Herr Gröner, was wollen Sie in der Immobilienwirtschaft erreichen?
Wenn Deutschland klimaneutral werden will bis 2045, müssen wir innerhalb von 23 Jahren 44 Millionen Haushalte, rund 32.000 Schulen und 5.700 Bahnhöfe klimaneutral bauen oder umrüsten. Wie das gehen soll, ist die gigantische Frage, die die Politik sich nicht einmal zu stellen wagt. Als Unternehmer baue ich diese Kompetenz auf – von meinen 600 Mitarbeitern sind 300 Ingenieure, Planer und Architekten. Wir digitalisieren die Bauwirtschaft mit virtuellen Prototypen, an denen man transparent den Energieverbrauch, den CO2-Ausstoß beim Bau und beim Betrieb und die Kosten ablesen kann.

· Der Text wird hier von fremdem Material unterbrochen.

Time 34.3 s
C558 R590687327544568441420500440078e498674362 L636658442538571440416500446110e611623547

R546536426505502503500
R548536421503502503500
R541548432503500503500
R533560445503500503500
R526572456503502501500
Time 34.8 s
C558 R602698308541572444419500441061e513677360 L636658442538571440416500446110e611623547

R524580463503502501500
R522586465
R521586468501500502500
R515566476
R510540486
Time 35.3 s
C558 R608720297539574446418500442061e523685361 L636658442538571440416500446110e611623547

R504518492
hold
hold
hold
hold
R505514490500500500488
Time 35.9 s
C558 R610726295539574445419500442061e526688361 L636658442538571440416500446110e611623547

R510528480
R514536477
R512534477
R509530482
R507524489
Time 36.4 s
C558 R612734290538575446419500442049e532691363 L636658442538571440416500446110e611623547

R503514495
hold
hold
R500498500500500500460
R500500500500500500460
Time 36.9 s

Christoph Gröner Quelle: imago images

Sie stellen in Ihrer Unternehmensgruppe auffallend viele Ex-Politiker ein. Warum machen Sie das?
Wir sprechen selbst ständig mit den zuständigen Baugremien bis hin zu Ministerpräsidenten. Einem Politiker fällt es jedoch ungemein leichter, bei Kommunen und Ländern Gehör zu finden. Deshalb haben wir einen hochkarätigen Beirat mit Politikern wie Günther Oettinger, dem früheren EU-Kommissar und Landesvater von Baden-Württemberg oder dem früheren Bahn-Chef Rüdiger Grube. Die Bahn fährt schon fast CO2-neutral, sie hat da einen enormen Vorsprung. Hören Sie den Politikern einmal zu – dann stellen Sie fest wie hochkompetent und überzeugungskräftig sie sind. Günther Oettinger beispielsweise ist ein Hammer. Aus unserer Sicht ist es sinnvoll und effizient sich von Leuten mit dieser Kompetenz beraten zu lassen und ihre Expertise zu nutzen. Ziel ist es, deren Horizont in unsere Strategie einzubeziehen.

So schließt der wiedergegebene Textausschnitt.